Były minister rolnictwa ocenił, że prawdopodobnie zmieni się forma protestów rolników — mniej będzie blokad dróg, a rolnicy „częściej będą docierać do biur poselskich, ministerstw”.
- Rolnicy będą protestowali tak długo, aż zmieni się głupia polityka UE, która niszczy rolnictwo — podsumował.
Jan Krzysztof Ardanowski: Ukraińcy mają poparcie w Berlinie i Brukseli, nie chcą poważnie rozmawiać z Polską
W kontekście negocjacji polskiego rządu z Ukrainą ws. ograniczenia napływu żywności z Ukrainy do Polski, czego też domagają się protestujący rolnicy, Aradnowski zarzucił Kijowowi niewdzięczność.
- Ukraińcy skorzystali z pomocy polskiej wtedy kiedy my ich ratowaliśmy. Nie robiliśmy tego, by oczekiwać wdzięczności, ale nie oczekiwaliśmy też czarnej niewdzięczności. Ukraińcy przekonują, że wszyscy mają z ich interesami się liczyć zapominając, że Polska również, broniąc swojej gospodarki, rolnictwa, ma swoje narodowe interesy — podkreślił.

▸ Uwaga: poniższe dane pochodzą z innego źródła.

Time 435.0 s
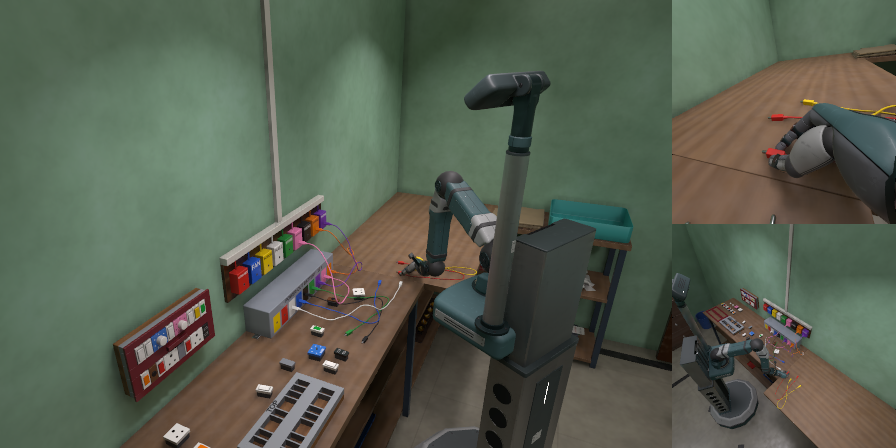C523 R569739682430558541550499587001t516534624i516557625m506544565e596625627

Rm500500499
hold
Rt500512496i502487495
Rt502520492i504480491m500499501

(Czesław Siekierski) Staje się powoli postacią tragiczną, ponieważ nie jest w stanie spełnić niczego
Jan Krzysztof Ardanowski, były minister rolnictwa
Ardanowski mówił też o sygnałach jakie napływają do niego jeśli chodzi o przebieg negocjacji z Ukraińcami. - Słychać bezczelność ze strony ukraińskiej, że skoro mają uzgodnione wszystko z Komisją Europejską, Ursulą von der Leyen, to o czym mają rozmawiać z krajami członkowskimi. Mówią, że przecież to UE wyraziła zgodę, więc Warszawa nie będzie podskakiwała. Ukraińcy coś tam mówią, obiecują, potem się z tego wycofują - tak jak mówili, że ograniczą tranzyt przez Polskę - stwierdził.